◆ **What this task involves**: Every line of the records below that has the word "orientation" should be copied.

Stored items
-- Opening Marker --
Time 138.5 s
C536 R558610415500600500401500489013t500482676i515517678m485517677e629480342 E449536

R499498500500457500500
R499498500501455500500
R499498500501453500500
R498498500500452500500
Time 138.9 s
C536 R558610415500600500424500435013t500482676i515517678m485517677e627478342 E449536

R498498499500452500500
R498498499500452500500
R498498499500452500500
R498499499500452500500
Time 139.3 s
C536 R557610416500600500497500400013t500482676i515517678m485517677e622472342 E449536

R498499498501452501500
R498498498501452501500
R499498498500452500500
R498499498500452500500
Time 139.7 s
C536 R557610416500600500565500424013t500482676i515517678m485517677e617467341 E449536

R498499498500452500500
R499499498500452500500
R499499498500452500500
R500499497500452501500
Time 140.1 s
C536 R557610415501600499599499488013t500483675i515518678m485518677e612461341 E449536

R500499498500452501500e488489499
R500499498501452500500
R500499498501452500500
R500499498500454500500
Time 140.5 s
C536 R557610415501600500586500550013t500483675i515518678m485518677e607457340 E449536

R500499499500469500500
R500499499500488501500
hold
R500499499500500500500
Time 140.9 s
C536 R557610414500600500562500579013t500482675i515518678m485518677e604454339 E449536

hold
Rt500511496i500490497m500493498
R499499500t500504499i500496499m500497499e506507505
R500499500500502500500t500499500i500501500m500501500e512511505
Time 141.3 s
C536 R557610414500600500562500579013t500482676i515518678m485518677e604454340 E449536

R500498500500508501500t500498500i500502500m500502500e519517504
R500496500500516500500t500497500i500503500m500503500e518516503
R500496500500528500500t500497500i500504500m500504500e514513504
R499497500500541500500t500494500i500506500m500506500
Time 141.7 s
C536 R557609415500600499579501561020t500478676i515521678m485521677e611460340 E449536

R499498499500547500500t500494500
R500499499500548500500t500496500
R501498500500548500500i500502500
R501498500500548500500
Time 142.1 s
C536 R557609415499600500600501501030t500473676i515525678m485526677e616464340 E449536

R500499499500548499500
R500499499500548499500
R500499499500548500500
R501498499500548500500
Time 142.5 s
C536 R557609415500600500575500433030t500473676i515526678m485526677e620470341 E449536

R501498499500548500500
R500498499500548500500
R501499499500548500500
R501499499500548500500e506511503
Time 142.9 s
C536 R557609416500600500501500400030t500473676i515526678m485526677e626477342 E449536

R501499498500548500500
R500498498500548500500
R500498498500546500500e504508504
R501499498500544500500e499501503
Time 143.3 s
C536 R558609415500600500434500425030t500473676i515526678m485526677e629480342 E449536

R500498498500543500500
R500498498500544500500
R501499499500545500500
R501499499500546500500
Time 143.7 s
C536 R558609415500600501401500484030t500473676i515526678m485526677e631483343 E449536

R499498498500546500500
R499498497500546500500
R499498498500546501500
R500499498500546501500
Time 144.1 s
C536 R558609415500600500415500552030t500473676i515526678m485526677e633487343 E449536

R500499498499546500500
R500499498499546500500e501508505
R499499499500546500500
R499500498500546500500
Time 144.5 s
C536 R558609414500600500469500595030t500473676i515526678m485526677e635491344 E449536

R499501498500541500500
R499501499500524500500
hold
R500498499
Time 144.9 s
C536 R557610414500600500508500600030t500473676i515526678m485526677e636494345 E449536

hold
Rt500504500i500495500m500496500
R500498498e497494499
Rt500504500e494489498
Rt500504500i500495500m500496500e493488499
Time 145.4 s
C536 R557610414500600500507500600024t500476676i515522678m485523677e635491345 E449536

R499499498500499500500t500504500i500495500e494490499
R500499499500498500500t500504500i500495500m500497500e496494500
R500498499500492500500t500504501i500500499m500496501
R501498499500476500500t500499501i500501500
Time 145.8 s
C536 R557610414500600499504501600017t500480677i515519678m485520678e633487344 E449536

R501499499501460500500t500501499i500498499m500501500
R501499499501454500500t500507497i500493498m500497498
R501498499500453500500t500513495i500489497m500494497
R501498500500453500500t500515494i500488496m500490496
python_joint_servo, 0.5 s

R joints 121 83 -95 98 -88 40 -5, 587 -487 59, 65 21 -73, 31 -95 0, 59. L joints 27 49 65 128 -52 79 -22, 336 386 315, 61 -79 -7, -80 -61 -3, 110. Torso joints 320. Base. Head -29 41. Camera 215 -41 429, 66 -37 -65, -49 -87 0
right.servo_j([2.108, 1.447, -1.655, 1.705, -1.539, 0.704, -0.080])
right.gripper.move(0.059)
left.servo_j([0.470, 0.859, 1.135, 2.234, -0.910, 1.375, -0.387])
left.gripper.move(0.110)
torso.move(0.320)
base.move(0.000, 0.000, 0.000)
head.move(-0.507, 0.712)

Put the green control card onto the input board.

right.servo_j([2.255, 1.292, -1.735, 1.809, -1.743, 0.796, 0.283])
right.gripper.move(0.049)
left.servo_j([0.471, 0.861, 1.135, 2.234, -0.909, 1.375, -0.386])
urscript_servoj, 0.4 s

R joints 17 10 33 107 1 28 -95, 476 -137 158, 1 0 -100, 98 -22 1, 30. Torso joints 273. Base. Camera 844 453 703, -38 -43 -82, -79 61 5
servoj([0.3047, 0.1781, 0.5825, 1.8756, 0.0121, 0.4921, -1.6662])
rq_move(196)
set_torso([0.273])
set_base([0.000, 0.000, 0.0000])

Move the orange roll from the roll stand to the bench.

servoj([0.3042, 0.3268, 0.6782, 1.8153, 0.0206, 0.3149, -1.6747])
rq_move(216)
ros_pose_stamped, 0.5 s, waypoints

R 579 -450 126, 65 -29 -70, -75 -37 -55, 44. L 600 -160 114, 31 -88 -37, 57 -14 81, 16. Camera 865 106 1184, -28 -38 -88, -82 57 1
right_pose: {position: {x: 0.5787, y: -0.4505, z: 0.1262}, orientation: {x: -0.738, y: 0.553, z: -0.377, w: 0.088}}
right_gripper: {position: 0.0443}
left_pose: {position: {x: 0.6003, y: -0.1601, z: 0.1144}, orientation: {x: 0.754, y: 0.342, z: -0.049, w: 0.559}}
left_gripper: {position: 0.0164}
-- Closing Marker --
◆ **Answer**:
right_pose: {position: {x: 0.5787, y: -0.4505, z: 0.1262}, orientation: {x: -0.738, y: 0.553, z: -0.377, w: 0.088}}
left_pose: {position: {x: 0.6003, y: -0.1601, z: 0.1144}, orientation: {x: 0.754, y: 0.342, z: -0.049, w: 0.559}}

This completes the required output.